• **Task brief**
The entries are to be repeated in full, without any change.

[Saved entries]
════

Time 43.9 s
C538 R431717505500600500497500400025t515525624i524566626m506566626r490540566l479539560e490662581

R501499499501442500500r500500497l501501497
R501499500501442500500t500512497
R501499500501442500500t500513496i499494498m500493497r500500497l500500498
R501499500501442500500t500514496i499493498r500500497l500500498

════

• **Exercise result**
Time 43.9 s
C538 R431717505500600500497500400025t515525624i524566626m506566626r490540566l479539560e490662581

R501499499501442500500r500500497l501501497
R501499500501442500500t500512497
R501499500501442500500t500513496i499494498m500493497r500500497l500500498
R501499500501442500500t500514496i499493498r500500497l500500498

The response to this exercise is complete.